• Starting in 2010, state aids may no longer be allowed
• Farmers warn that without the state"s billions Romania will become 100% dependent on imports
• The state"s contribution to the payments per hectare might be increased by 20%
A delegation of the Ministry of Agriculture will be leaving for Brussels today, in order to negotiate with the officials of the European Commission (CE) a 20% increase of the subsidy allocated by the Romanian state for the payments per hectare for 2009, sources from the Ministry stated for our newspaper.
The subsidy per hectare for 2009, which will be allocated after December 1st, includes a financial allocation of 71 Euros (European funds) and a contribution from the state budget which will be set shortly, in agreement with Brussels.
The payment per hectare for 2008 is 107 Euros (60.75 Euros coming from the EU and 46.71 Euros from the state budget), and according to the procedure, this amount will increase annually.
According to our information, in 2009, farmers may receive a subsidy of around 140 Euros per hectare.
In asking the EU to allow a larger state budget contribution, Romania"s team will use two arguments: the first would be the issues generated by the economic and financial crisis, which could cause Brussels to be a little more lenient, and the second is that the three year period during which the state is allowed to provide aid to farmers will expire in 2010.
This restriction will most likely have a major impact on Romania"s agriculture, which is dependent on state aid.
In order to increase the compensation by hectare, Romania"s authorities, together with various farmer organizations, have taken countless actions with the European institutions.
Romania"s agriculture provides plenty of reasons to be concerned, especially as the aids that Romanian producers receive are far below those of Western farmers, (which means they can"t compete on the common European market), and secondly, because we are probably just nine months away from the time when the State will be forbidden from aiding farmers any more.
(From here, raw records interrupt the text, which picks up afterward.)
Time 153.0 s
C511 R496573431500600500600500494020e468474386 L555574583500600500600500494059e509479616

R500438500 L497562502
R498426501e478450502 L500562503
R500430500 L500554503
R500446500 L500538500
State aid for farmers budgeted for 2009, amounts to 2,231,904,000 lei and will be granted in the form of subsidies for livestock farmers, the vegetable farming sector, subsidization of farming loans, diesel oil, domestic seed production and land improvement.
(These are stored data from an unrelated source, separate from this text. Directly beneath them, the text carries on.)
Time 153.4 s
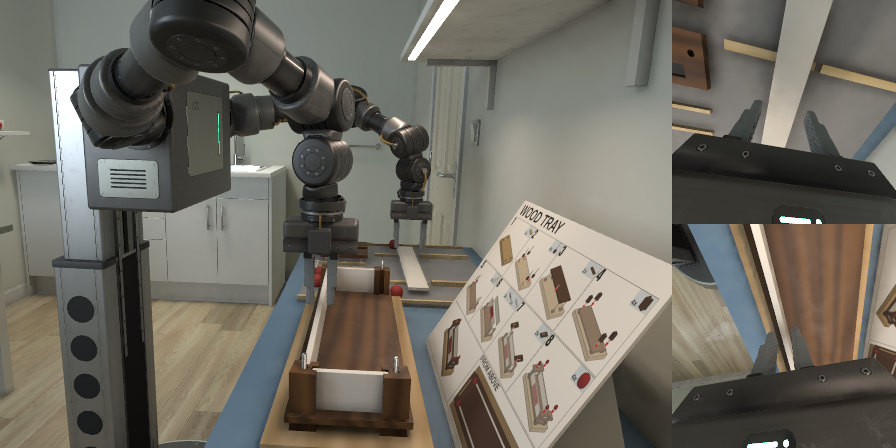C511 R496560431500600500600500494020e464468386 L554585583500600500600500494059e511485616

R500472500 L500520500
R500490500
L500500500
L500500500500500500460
"There is no way we can have competitive farming in Romania without these aids ", Ştefan Nicolae, president of the Agrostar Federation.
He said that farmers are extremely concerned by the possibility of these aids being cut starting 2010, and he said that Romania runs the risk of becoming 100% reliant on imports, if it is going to only rely on European farming subsidies or on the National Rural Development Program, especially as the latter didn"t work so well.
In turn, Daniel Botanoiu, the executive manager of the National Federation of Romanian Farmers (FNPAR), said that his organization has requested that the state aids be maintained by 2013, when the subsidies per hectare received by Romanian farmers will be similar to those received by Western farmers.
Agrostar also requested, through a memorandum, that the state aid be extended until 2013, an answer on this matter being expected in the coming months.